YOLO is a universal object detection algorithm focusing on fast inference speed, as the localization and classification of the object in the image or video are conducted simultaneously in the object detection process. To date, various versions of YOLO models have been released through continuous performance improvements. Figure 5 shows the structure of YOLOv5 [15], which is used in the present study.

The backbone of YOLOv5 is mainly composed of a single block called Conv, which includes three components (convolution, batch normalization, and leaky ReLu), a C3 block that employs CSPNet [16], and the spatial pyramid pooling (SPP) algorithm. Conv blocks consist of convolution, batch normalization, and activation functions, and in this study, Conv blocks are added for performance analysis through structural modifications. This structural modification is intended to analyze the effect of more feature map extraction on the performance of the model. The purpose of CSPNet is to reduce the computation increase due to the duplication of the weight information created during the learning process. In a partial dense block, the feature maps are split into two parts: one part goes through a dense block and the other part is directly linked to the end of the stage as shown in Figure 6. In a partial transition layer, the concatenation of the output through the dense block and the output that is directly linked to the end of the stage is used as the input value. This process can be effective in reducing duplicate weights as well as computation.

Existing CNN models have input size limitations due to fully connected layers.
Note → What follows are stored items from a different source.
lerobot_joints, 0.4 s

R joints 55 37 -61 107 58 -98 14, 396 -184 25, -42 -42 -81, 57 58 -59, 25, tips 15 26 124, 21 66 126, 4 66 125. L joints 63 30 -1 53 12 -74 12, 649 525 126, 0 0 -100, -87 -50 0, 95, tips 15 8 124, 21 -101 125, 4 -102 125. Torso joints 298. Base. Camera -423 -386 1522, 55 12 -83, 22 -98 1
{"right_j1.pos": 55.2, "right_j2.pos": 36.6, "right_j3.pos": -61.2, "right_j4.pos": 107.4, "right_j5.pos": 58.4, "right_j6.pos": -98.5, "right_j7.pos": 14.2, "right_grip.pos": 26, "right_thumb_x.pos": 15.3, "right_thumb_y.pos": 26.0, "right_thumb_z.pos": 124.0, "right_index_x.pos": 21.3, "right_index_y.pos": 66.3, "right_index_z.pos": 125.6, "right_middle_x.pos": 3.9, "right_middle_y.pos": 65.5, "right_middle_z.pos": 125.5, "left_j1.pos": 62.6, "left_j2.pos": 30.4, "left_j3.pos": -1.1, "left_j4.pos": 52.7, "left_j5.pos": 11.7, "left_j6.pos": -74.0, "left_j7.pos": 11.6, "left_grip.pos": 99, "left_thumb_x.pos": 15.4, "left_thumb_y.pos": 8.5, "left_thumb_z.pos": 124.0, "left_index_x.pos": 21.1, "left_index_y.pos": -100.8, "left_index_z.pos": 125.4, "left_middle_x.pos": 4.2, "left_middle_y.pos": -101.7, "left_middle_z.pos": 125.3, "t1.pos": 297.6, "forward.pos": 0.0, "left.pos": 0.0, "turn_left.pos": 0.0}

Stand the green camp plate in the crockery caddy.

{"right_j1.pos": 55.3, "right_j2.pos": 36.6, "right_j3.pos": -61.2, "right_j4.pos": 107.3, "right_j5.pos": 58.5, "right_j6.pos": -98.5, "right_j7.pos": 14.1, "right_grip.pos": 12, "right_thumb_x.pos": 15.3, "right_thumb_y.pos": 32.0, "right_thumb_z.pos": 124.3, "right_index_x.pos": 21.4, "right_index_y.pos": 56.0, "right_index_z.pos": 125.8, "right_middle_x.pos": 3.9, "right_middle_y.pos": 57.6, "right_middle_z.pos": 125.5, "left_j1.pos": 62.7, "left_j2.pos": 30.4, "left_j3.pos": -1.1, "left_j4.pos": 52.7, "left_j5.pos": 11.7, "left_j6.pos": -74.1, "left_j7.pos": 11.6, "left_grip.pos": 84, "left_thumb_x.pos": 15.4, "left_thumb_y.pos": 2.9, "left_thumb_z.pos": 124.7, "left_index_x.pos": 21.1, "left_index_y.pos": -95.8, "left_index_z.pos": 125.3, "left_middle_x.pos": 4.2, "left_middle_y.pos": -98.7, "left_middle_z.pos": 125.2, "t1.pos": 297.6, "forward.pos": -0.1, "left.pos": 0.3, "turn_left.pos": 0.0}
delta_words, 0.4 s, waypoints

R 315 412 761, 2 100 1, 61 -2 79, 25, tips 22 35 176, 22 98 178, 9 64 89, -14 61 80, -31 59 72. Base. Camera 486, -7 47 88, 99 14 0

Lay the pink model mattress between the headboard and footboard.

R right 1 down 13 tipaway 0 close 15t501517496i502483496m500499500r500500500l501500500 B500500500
However, SPPNet [17] tried to solve the problems that could arise by removing the input size limit. The feature map extracted through the convolution layer is divided into a predetermined bin. After that, max pooling is applied to the bin, and then the results are connected. Through this, it is possible to extract an output value of a certain size regardless of the image size.

In the Neck, a block used in the backbone is applied to a path aggregation network (PAN) [18] to improve the performance. PAN allows improved performance by further adding a bottom-up path to the feature pyramid network [19]. It aims to transfer a feature in the bottom hierarchy to the top hierarchy because the feature from the bottom hierarchy is less influential up to the last hierarchy.

Finally, the Head extracts the results for three different sizes, the same as in YOLOv3 [20], and aims to detect objects with various sizes in an image or video.

To improve the model performance, model scaling that generally adjusts the model’s depth and width as well as the input image size can be performed. Further, five different YOLOv5 models are proposed through model scaling as shown in Figure 7. Table 1 presents the model scale ratio in five different versions, which are categorized as “XLarge,” “Large,” “Medium,” “Small,” and “Nano.”

The model scaling value becomes large from Nano to XLarge. As verified in Figure 8, mAP values improve as the model scaling value becomes larger; however, the inference time is slower and the capacity of the final model also increases. The present study aims to improve the model performance by changing the model scaling value to find the optimum model.

3.2.2. Performance Improvement Techniques

A lightweight model is an important element in a deep-learning-based system. General deep learning systems require high-performance computing capabilities. However, implementing high-performance computing using equipment and robots used on sites is difficult. Thus, a lightweight model that exhibits comparable performance is required, and numerous related studies have been conducted accordingly. A lightweight model is also required in the proposed system. Accordingly, we explain some of the typical techniques for a lightweight model, such as knowledge distillation and quantization, as well as pruning, which is used in this study.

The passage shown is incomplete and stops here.